好対照な事例としてケヴィン・リンチの『都市のイメージ』があげられる。同じく歩行を通して都市のイメージを分析するものだが、基準は「わかりやすさ」である。リンチによれば、都市のイメージはパス、エッジ、ノード、ディストリクト、ランドマークによって構成されており、これらがわかりやすく認識できた都市が優れた都市だという★13。交通や緑地をはじめ、特にランドマークのような視覚的なものが優位な要素となり、さらにそれらを改善するという使命を帯びた構築的な方法論と捉えられる。同じ都市の感覚を扱いながらも興味深い対称性だ。リンチに比べシチュアシオニストの心理学的地理がどのようなものかは多くの説明がなされていないものの、都市を歩くことが、目的なき彷徨、雰囲気や情動、遊戯的なものによって都市を読み直し、合目的的、機能的な都市に対するオルタナティブを提示していたのだ。それはドゥボールが批判し続けたスペクタクルの視覚性が覆い尽くした、都市の表層を剥ぎ取るための方法になっている。

都市に座ること

こうしたフィールドワークの系譜の周縁にある現象や活動にはどのようなものがあるだろうか。1990年代に携帯電話が普及し始めると、公共空間での通話が世間の問題としてメディアで取り上げられた。パブリックスペースにプライベートの会話が露出することで、他人を不快にさせるというわけだ。時を同じくして取り上げられた言葉が「ジベタリアン」である。地べたに座る行為を菜食主義者のベジタリアンにかけて公共空間に座る若者を総称したものだ。こちらもさまざまな道徳的な批判を受け、足腰の弱った習慣などと結び付けられた。この両者の現象は見方を変えれば、携帯電話によって空間の感覚が大きな変化を遂げる兆候に感じられた。携帯電話というテクノロジーが産み出した環境によって、公共空間を捉える人々の感覚が変容していたのだ。宮台真司は地べたに座る若者の観察から興味深い言葉を記している。

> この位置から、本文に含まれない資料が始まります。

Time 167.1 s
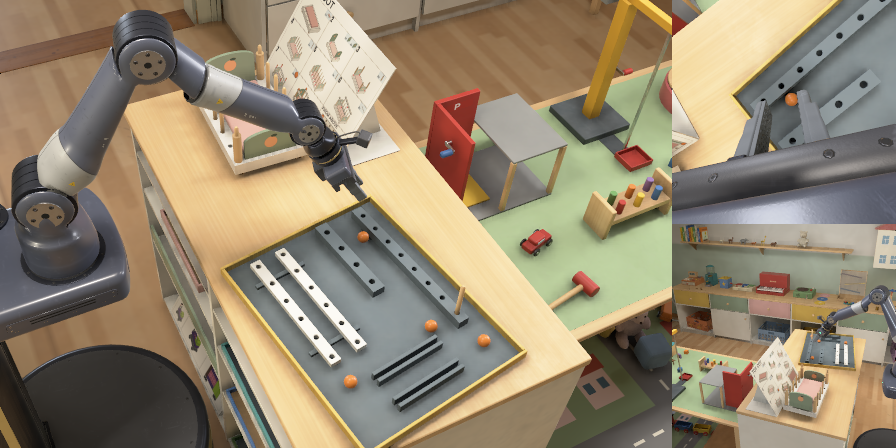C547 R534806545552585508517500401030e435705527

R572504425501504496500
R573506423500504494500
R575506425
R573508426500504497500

ホームレスもストリートキッズも、人々が行き交う路上で「ペタン座り」する。これを自分でもやってみると不思議なことが起きる。それまで、そこは「通行する場所」で、行き交う人は「通行人」だったのに、視線がグッと下がると、彼らがスゥーッと遠ざかって「ただの風景」になり、路上も当たり前の機能的な場所ではなくなって、突如「空白の場所」に様変わりする。★14


合目的的な場所から目的が薄れ、自分自身もその目的をなす「誰か」というレッテルが剥ぎ取られる。路上に「座る」という単純な行為は、都市の日常を批判的に見る視点を与え、都市をフィールドワークする技法のひとつと言えるだろう。

都市に潜ること




いまだにこの世界で未開の地を切り拓く人々がいるとしたら、それは都市探検家にほかならない。彼らの探検の対象は、都市を見下ろす巨大な高層ビルの建設現場にある頂上のクレーンの先、あるいは打ち捨てられた病院や軍事施設の廃墟だ。前者は都市のスペクタクルを生み出す高層ビルに対して、管理をすり抜け征服する自己顕示欲を満たす人々だろうか? 後者は廃墟マニアよろしく、朽ち果てる廃墟のなかに過去の人間の営みを見出す、ロマンチストな考古学者だろうか? このような都市探検家を追いかけまとめられたB・L・ギャレットによる『「立ち入り禁止」をゆく』を読み進めると、派手な探検家のイメージよりも、都市を取り戻すための情動にかられるフィールドワーカーとしての実像が浮き彫りになっていく。廃墟に潜入しそこに泊まった体験の記述からは、いきいきとした都市の姿が伝わってくる。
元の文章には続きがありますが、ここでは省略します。